In the above embodiment, the approximate estimation circuit (16) connects each piece of data with a straight line.
It is also possible to use polynomial arithmetic processing to connect the curves with quadratic or higher order curves, and obtain a value closer to the actual drift component as shown by the broken line in FIG. 2B. By doing so, more accurate angular velocity data can be obtained.

In addition, in the above embodiment, the drift component is detected from the sensor output when the car stops, but even if the drift component is extracted by taking advantage of the fact that the drift component fluctuates relatively slowly, it will still be expensive. .

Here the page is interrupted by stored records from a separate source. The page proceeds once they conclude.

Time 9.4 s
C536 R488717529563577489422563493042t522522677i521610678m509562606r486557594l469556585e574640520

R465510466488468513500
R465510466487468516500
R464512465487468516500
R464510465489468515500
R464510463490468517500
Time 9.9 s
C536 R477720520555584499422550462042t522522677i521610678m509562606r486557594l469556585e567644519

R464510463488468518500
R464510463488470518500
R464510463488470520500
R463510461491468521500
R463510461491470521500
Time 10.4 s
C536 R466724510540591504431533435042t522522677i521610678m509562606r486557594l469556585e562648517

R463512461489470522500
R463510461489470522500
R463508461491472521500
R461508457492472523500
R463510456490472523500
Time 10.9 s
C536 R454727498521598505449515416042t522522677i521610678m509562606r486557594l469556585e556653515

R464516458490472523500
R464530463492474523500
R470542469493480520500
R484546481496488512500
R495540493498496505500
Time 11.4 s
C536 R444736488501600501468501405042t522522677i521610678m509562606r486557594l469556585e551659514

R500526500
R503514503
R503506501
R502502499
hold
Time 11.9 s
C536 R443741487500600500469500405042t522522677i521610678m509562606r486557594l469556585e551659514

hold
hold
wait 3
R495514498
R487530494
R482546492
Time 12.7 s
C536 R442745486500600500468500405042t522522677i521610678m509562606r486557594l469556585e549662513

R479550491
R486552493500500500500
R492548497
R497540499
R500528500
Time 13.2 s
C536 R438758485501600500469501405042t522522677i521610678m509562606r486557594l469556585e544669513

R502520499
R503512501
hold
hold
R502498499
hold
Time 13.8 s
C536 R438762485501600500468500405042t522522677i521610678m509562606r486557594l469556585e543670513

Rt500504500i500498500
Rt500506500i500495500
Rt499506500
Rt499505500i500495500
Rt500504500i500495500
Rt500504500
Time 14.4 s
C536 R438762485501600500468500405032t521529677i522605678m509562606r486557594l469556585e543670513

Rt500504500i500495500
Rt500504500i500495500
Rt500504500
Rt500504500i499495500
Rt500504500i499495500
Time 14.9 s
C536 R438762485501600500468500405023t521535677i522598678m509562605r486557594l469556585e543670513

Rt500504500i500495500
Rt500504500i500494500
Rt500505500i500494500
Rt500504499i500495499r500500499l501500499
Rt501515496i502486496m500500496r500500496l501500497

That is, for example, as shown in FIG.
), the output of the angular velocity sensor (11) is supplied to a low-pass filter (l8), and this filter (18) cuts off the high-frequency components and extracts only the slowly fluctuating drift components. Store the ingredients in memory (19). Then, the output of the memory (19) is converted to the subtracter (1
7) and subtracts the drift component from the output of the memory (12) which stores the output of the angular velocity sensor (11) as it is. Then, the subtracted output is supplied to the integration circuit (21) as output data of the gyro device (10'). The other parts have the same structure as the circuit in the example shown in FIG.

With the configuration of the example in FIG. 4 as well, drift components are continuously detected and angular velocity data from which drift components are continuously removed can be obtained.

Furthermore, it goes without saying that the present invention is not limited to the above-mentioned embodiments, and can take various other configurations.

FIG. 2 is an explanatory diagram showing a conventional detection state.

(10) is a gyro device, (11) is an angular velocity sensor, (
l2)+(14) is a memory, (13) is a sample/hold circuit, (15) is a stop detection circuit, and (16) is an approximate estimation circuit.

[Effects of the Invention] According to the gyro device of the present invention, accurate angular velocity data can be detected using a relatively inexpensive angular velocity sensor that generates many drift components, and there is an advantage that accurate position detection can be performed. .

[Brief explanation of drawings]

Claims (1)

[Claims] A gyro device that detects the moving direction of a moving body based on the output of an angular velocity sensor, which approximately detects a drift component of the angular velocity sensor as continuous data, and uses the drift component as continuous data. A gyro device that obtains angular velocity data by subtracting it from the output.